Ações Americanas na Situação da Venezuela
A líder da oposição afirmou compartilhar a visão do presidente americano, segundo a qual o presidente venezuelano é um narcoterrorista. O presidente americano declarou: “está lidando com criminosos”. Para mais informações sobre a política externa dos EUA em relação a nações da América Latina, consulte o Departamento de Estado dos EUA.
Há a expectativa de que as ações do presidente americano contribuam para uma mudança no regime venezuelano. A líder da oposição acredita que o presidente americano esclarecerá as opções para o presidente venezuelano em um futuro diálogo. O presidente americano informou que a comunicação entre ele e o presidente venezuelano está prevista para os próximos dias.
Projeções para o Futuro da Nação e a Situação Política
A oposicionista alinhou seu posicionamento aos Estados Unidos, defendendo as manobras militares americanas. Ela resumiu a conjuntura afirmando que “o presidente venezuelano começou uma guerra, que o presidente americano está terminando”.

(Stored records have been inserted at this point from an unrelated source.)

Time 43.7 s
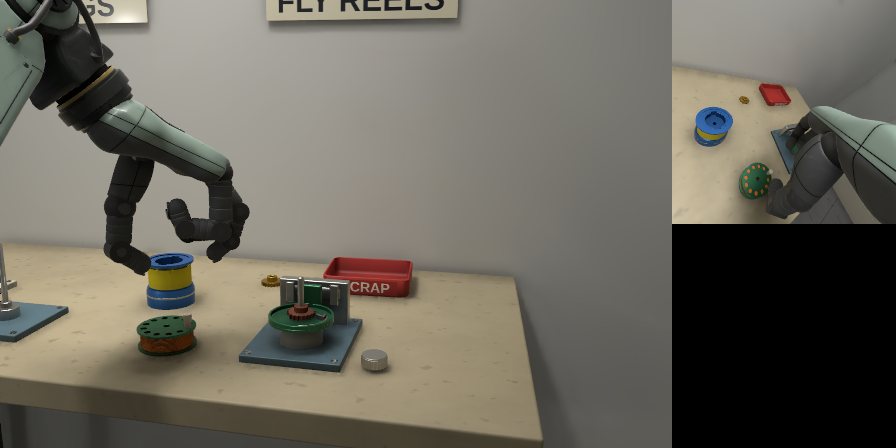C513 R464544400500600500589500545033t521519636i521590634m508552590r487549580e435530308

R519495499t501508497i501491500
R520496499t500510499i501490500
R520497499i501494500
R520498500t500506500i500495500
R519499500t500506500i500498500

A líder oposicionista projeta que, com uma eventual transição de regime, os venezuelanos imigrantes nos Estados Unidos e em outras nações deverão retornar ao seu país de origem, demonstrando a relevância da pauta para o presidente americano. Ela concluiu manifestando o desejo de que a Venezuela se torne a principal aliada dos Estados Unidos no futuro, impactando diretamente na situação na Venezuela.
Por Correio de Santa Maria, com informações da Agência Reuters.